Launch control (automotive)
Concept

Launch control (automotive)

section:concept
A holeshot device is a mechanical system fitted to a racing motorcycle that temporarily lowers the front or rear ride height of the machine to improve acceleration from a standing start, specifically at the beginning of a race. In MotoGP the term entered wide use in the late 2010s as factory teams developed increasingly sophisticated suspension-altering mechanisms to complement electronic launch-control systems, and the devices became a significant competitive differentiator before regulatory attention gradually restricted their use.

The term holeshot originates in motocross and describes the lead position taken through the first corner of a race. A holeshot device addresses the fundamental physics of launching a high-powered motorcycle: under hard acceleration the front wheel lifts, shifting weight to the rear and reducing steering control and aerodynamic stability. By mechanically compressing and temporarily locking the front suspension at a lower ride height before the start, the device pre-loads the fork geometry so that the front end is held down during initial acceleration without requiring the rider to modulate throttle aggressively. The result is a more controlled, stable launch that carries the rider through the first metres of a race with better drive and less wasted time.

Rear holeshot devices operate on a similar principle but act on the swingarm or rear suspension, lowering the rear of the motorcycle and altering the chassis attitude to optimise traction and aerodynamic posture at low speeds. As the rider accelerates past a certain speed threshold, the device releases and the suspension returns to its normal operating range.

Mechanical holeshot devices had existed in motocross for many years, where they were used to compress front suspension before the gate drop and then release automatically as the bike accelerated. In MotoGP the technology was adapted to front forks and later to rear suspension linkages as teams sought every possible advantage at race starts, a phase of the race in which electronics such as launch control had already been banned following the 2009 cost-cutting measures.
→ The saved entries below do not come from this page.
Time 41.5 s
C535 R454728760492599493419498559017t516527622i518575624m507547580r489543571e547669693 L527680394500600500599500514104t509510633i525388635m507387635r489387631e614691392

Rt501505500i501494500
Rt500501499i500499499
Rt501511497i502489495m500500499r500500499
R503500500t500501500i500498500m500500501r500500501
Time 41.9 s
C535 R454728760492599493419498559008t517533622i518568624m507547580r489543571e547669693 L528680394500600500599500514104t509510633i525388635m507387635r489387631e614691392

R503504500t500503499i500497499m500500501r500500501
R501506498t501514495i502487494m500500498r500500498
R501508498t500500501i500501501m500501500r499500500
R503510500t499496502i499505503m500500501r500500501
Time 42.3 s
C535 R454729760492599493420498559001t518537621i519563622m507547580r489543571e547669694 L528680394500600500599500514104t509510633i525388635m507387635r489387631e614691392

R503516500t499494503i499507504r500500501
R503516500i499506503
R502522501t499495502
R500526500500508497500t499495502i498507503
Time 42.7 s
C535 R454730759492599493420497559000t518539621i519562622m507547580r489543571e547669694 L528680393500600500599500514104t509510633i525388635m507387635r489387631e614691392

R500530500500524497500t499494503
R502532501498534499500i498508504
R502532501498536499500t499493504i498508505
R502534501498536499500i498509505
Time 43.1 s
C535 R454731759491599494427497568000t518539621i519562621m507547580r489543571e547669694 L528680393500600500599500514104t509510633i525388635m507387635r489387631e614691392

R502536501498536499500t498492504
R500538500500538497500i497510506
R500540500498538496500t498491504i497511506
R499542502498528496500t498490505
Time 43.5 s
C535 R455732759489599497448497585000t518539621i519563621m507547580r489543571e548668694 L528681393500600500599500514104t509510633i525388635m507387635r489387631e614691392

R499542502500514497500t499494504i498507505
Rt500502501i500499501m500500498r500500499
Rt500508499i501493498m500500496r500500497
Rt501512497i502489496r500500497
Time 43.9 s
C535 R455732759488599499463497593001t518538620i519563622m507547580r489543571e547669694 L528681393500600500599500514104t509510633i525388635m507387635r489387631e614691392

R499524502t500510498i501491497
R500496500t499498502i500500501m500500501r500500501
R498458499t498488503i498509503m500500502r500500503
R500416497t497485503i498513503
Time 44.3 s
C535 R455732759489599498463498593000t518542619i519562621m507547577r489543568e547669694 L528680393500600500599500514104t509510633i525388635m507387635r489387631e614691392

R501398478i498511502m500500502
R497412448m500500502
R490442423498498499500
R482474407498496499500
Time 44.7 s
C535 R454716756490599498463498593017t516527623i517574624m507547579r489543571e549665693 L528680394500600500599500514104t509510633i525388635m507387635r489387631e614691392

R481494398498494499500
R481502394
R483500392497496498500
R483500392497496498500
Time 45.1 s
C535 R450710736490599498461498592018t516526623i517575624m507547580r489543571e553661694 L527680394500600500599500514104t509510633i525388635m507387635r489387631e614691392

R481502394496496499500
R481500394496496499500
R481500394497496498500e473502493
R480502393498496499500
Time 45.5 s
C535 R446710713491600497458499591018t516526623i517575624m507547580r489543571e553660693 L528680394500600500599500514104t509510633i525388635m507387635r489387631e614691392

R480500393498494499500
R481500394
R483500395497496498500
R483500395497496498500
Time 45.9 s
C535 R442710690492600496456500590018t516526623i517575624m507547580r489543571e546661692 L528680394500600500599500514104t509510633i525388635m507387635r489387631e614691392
Factory teams began deploying front holeshot devices in MotoGP in the late 2010s. The devices were mechanical rather than electronic, placing them outside the scope of the rules that governed electronic rider aids. Their adoption spread quickly once their effectiveness in start performance became apparent, and they became standard equipment on competitive factory machines.

Front holeshot devices, also referred to in regulations as front ride height devices, were banned from MotoGP competition beginning with the 2023 season. A broader blanket ban on both front and rear ride height and holeshot devices was subsequently set for implementation from 2027, as part of a wider regulatory overhaul that also reduced maximum engine displacement to 850cc, cut the number of engines permitted per rider, reduced fuel tank capacity, and trimmed aerodynamic surfaces.

In MotoGP the holeshot device is closely related to, and is sometimes treated as a subset of, the broader category of ride height devices โ€” systems that alter the motorcycle's chassis attitude not just at race starts but at other points during a lap, including braking zones. Front ride height devices in particular blur the line between a start-specific holeshot device and a lap-time device, a distinction that informed the decision to treat both categories under the same regulatory framework from 2023 onward.

The holeshot device represented one iteration of a broader trend in MotoGP engineering in the 2010s and 2020s in which teams moved mechanical ingenuity into suspension geometry and chassis dynamics as electronic rider aids were successively curtailed by regulation. The arc from unrestricted electronics to electronic bans to the proliferation of mechanical workarounds, and then to mechanical bans in turn, characterised the technical arms race of the era and informed how MotoGP's governing bodies approached the 2027 regulatory overhaul.